China Agresif Tambah PLTU Batu Bara, Kapasitas Tembus 95 GW

17 Februari 2025
Image Description
News
13 February 2025 11:00

Bloomberg, Tahun lalu, China memulai pembangunan pembangkit listrik tenaga batu bara terbesar dalam satu dekade. Hal ini makin memperkuat peran bahan bakar fosil dalam bauran energinya, bahkan saat negara itu bermaksud beralih ke energi terbarukan.

Hampir 95 gigawatt (GW) pembangkit listrik tenaga batu bara baru mulai dibangun, yang merupakan jumlah terbesar sejak 2015, menurut sebuah studi gabungan yang dirilis pada Kamis (13/2/2025) oleh Pusat Penelitian Energi dan Udara Bersih dan Global Energy Monitor.
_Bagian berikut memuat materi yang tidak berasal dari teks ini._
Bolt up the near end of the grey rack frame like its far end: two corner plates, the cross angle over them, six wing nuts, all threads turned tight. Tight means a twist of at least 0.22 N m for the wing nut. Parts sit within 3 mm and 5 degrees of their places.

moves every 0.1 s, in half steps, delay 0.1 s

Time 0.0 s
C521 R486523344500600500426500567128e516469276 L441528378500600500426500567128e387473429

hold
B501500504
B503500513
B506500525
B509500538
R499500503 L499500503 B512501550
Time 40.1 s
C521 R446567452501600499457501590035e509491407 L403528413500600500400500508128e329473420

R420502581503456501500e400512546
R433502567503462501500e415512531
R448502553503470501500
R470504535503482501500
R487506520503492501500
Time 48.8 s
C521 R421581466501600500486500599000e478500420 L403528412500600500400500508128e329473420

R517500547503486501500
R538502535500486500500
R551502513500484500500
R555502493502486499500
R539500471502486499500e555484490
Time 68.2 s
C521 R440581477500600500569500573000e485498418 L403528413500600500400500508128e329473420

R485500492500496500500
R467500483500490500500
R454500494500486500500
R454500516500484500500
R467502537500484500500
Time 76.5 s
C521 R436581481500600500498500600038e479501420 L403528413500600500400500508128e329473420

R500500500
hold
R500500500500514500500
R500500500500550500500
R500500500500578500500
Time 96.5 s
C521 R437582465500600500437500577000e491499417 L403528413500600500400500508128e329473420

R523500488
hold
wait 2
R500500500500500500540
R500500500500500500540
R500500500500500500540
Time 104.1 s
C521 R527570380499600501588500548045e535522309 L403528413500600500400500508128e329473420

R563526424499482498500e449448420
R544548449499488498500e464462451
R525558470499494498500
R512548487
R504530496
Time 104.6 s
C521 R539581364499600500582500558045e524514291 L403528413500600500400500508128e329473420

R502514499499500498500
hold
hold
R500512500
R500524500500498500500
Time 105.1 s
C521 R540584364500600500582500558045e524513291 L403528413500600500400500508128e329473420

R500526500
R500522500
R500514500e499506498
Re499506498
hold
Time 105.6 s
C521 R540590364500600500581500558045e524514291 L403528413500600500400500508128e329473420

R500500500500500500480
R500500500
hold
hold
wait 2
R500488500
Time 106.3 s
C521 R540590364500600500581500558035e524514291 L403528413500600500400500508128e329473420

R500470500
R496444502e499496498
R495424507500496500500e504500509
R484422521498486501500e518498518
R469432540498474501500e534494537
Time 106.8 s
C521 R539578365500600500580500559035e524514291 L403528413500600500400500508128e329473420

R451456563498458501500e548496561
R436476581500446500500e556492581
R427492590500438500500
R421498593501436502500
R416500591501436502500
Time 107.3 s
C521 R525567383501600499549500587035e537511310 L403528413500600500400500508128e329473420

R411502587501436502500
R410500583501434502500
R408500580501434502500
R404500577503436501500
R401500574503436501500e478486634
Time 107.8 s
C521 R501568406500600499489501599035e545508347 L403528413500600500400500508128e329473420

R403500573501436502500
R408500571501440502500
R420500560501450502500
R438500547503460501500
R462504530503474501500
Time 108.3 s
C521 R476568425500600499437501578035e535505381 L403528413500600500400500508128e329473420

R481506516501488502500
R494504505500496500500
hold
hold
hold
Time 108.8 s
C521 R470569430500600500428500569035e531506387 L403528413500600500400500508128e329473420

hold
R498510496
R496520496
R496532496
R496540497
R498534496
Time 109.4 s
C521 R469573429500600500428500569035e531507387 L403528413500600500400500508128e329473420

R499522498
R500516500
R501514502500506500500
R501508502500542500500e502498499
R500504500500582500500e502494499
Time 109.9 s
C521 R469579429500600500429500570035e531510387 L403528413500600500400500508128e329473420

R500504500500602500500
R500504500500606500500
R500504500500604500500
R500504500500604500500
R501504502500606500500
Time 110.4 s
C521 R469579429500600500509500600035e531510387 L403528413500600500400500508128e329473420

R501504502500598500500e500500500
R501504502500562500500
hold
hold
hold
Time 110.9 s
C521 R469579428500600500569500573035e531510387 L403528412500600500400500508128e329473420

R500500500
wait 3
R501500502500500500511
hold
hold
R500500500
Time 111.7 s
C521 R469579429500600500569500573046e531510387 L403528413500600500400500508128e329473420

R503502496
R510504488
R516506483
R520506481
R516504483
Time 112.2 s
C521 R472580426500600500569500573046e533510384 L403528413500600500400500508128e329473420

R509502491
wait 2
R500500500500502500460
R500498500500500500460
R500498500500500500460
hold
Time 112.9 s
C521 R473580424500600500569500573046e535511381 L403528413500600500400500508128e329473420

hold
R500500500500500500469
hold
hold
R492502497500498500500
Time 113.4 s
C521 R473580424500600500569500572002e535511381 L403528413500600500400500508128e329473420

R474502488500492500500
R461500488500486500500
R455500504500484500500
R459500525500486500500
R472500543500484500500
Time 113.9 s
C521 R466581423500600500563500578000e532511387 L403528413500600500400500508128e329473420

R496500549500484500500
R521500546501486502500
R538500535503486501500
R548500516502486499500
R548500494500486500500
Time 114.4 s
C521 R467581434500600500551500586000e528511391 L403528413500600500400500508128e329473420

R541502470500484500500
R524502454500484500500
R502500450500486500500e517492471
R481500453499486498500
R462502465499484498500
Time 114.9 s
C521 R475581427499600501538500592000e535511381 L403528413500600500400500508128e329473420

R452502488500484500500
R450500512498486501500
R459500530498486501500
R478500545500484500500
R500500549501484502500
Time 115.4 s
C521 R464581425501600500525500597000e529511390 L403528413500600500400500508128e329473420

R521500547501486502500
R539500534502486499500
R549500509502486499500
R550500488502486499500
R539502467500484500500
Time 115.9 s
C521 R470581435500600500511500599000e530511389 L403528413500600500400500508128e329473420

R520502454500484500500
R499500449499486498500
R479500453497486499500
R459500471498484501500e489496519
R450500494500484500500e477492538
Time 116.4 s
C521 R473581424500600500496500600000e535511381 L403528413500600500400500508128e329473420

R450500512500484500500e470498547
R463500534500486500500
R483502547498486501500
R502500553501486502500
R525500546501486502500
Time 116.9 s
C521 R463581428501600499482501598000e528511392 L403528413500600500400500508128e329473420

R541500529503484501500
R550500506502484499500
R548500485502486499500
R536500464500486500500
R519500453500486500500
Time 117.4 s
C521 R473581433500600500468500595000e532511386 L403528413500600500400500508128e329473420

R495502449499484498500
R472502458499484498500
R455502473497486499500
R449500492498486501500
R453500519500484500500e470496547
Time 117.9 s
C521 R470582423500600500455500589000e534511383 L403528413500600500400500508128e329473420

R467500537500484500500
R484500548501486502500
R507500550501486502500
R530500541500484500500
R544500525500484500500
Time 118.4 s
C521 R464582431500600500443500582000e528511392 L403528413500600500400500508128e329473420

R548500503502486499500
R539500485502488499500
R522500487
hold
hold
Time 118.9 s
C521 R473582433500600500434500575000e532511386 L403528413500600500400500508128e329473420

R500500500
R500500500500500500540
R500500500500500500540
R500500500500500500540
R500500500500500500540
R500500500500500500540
Pemerintah daerah China juga mempercepat perizinan untuk pembangkit listrik masa depan menjelang akhir tahun setelah perlambatan pada semester pertama, dengan menyetujui total 67 GW kapasitas baru pada 2024.

Lonjakan tersebut bertepatan dengan pembangunan energi bersih yang sangat pesat di negara itu, yang mencakup 356 GW kapasitas angin dan surya baru pada 2024, sehingga listrik tambahan dari bahan bakar fosil tidak diperlukan lagi.

Proyek PLTU batu bara China./dok. Bloomberg

Pembangkit listrik termal tumbuh kurang dari 2% tahun lalu, dan Presiden Xi Jinping telah berjanji untuk mengurangi penggunaan batu bara mulai 2026.

Namun, bahan bakar tersebut dianggap sebagai pilar utama ketahanan energi, dan para perencana China mengatakan bahwa bahan bakar tersebut masih diperlukan sebagai cadangan untuk menyeimbangkan pasokan listrik yang terputus-putus dari tenaga angin dan matahari.

Namun, ada tanda-tanda, termasuk peningkatan pembatasan energi bersih, bahwa pembangkit listrik tenaga batu bara memperkuat posisi mereka dan menyingkirkan energi terbarukan, sehingga membatasi kemampuan negara tersebut untuk mencapai puncak emisi sebelum batas waktu Xi pada 2030, menurut laporan tersebut.

Produsen batu bara membantu mendorong pertumbuhan armada yang berkelanjutan, dengan lebih dari tiga perempat izin baru diberikan kepada perusahaan dengan operasi pertambangan, kata laporan itu.

Kontrak tenaga batu bara jangka panjang juga memperkuat dominasi bahan bakar tersebut dengan mengorbankan energi terbarukan.

“Ekspansi energi terbarukan yang cepat di China berpotensi untuk membentuk kembali sistem kelistrikannya, tetapi peluang ini dirusak oleh ekspansi tenaga batu bara berskala besar yang terjadi bersamaan,” kata Qi Qin, seorang analis di CREA.